Rutgers Graduate School of Biomedical Sciences
- Type: Public
- Established: 1956
- Dean: Jeffery DiGiovanni
- Location: Newark and Piscataway, New Jersey, United States
- Campus: Urban and Suburban;
- Website: http://gsbs.rutgers.edu

= Rutgers Graduate School of Biomedical Sciences =

School in Newark and Piscataway, New Jersey, US

The Graduate School of Biomedical Sciences (GSBS; formerly UMDNJ-GSBS) was one of the schools of the University of Medicine and Dentistry of New Jersey (UMDNJ).

Following the enactment of the New Jersey Medical and Health Sciences Education Restructuring Act and the dissolution of UMDNJ on July 1, 2013, the GSBS programs at Newark and Piscataway became part of the newly established Rutgers Graduate School of Biomedical Sciences, while the Stratford-based programs became part of the Rowan University Graduate School of Biomedical Sciences.

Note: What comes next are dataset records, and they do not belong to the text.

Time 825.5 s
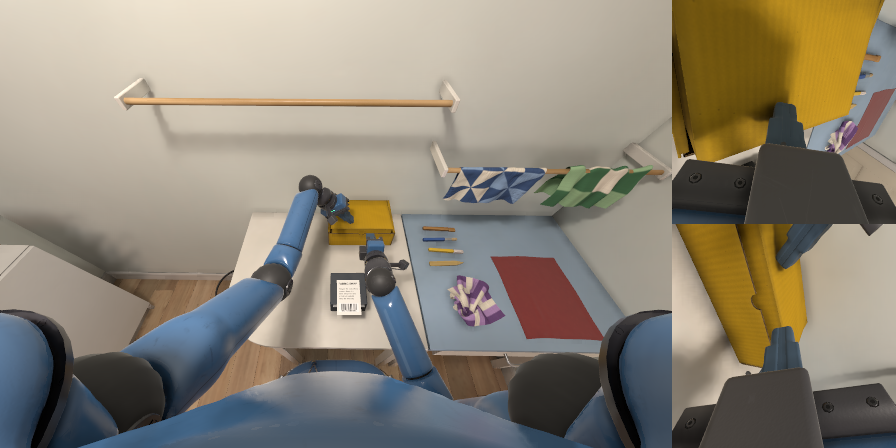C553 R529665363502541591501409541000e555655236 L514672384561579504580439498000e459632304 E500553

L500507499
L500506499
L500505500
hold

The school offered graduate education and research training in the biomedical sciences at campuses in Newark, Piscataway, and Stratford, New Jersey.
== History ==

The Graduate School of Biomedical Sciences (GSBS) was established in 1956 and became one of the eight schools of the University of Medicine and Dentistry of New Jersey (UMDNJ). The school offered graduate education and research training in the biomedical sciences at campuses in Newark, Piscataway, and Stratford.

As part of the reorganization of New Jersey's public higher education system, UMDNJ was dissolved on July 1, 2013. The GSBS programs at Newark and Piscataway were transferred to Rutgers University and became the Rutgers Graduate School of Biomedical Sciences, while the Stratford programs became part of the Rowan University Graduate School of Biomedical Sciences.

In 2017, the Rutgers Graduate School of Biomedical Sciences was merged with the Graduate School-New Brunswick to form the Rutgers School of Graduate Studies, consolidating graduate education programs across the university.